Keeping Customers Loyal

Keeping your best customers loyal to your store can be a cost-effective way to increase business when compared with the expense and effort of attracting new customers, said Kirsten Darrow, marketing director of Fred Meyer Jewelers.

Darrow’s presentation, “Loyalty Programs Increase Your Profits,” given on Wednesday, focused on ways jewelers can build and maintain customer loyalty programs and how successful they can become as a tool to grow their businesses.
 
Darrow said loyalty programs can help jewelers expand their businesses through their existing customer base. “You do that by rewarding your best customers through their purchasing activities,” she said.

Darrow said that developing a loyalty program combines science and art. She noted that it’s five to seven times more expensive to attract new customers than it is to keep a store’s best customers.
 
Even though it’s less expensive, building a program does require a dedicated budget. She noted, however, that loyalty programs can be tailored to the resources a store has. “Building loyalty does not have to be a big production,” she said.

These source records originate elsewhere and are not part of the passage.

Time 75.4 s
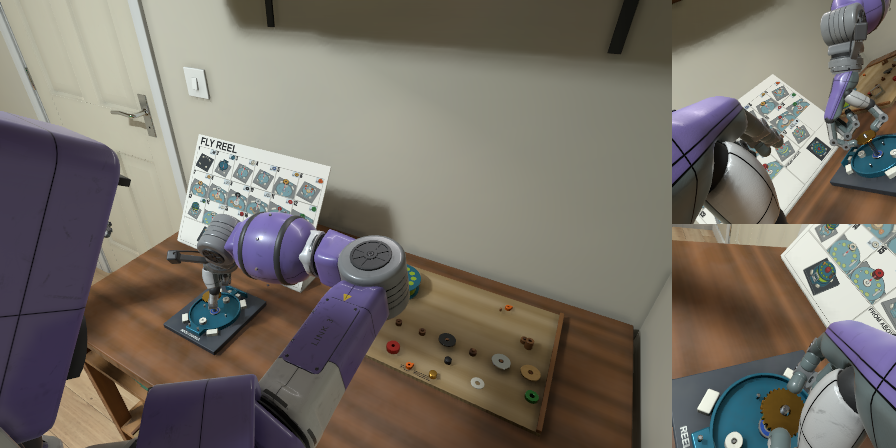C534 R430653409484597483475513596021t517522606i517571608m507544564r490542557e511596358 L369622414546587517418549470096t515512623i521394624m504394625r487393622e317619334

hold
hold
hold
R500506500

Most loyalty programs are made of hard and soft benefits, she explained. Hard benefits are ways to deliver economic rewards to customers. Soft benefits are used to deliver recognition and special privileges to a store’s best customers. She said most people, with the exception of affluent customers, prefer hard benefits.
 
Building a loyalty program requires a way to communicate with loyal customers and a method to collect and use data. One way to begin collecting data is to hold a contest that requires people to provide their personal information.
A program also must be analyzed and updated on a regular basis to ensure that it’s providing a return on the investment while meeting customers needs.

“Start small, target small groups,” she said. “Do it with a plan and determine what you want to accomplish. Fine-tune and grow your program.”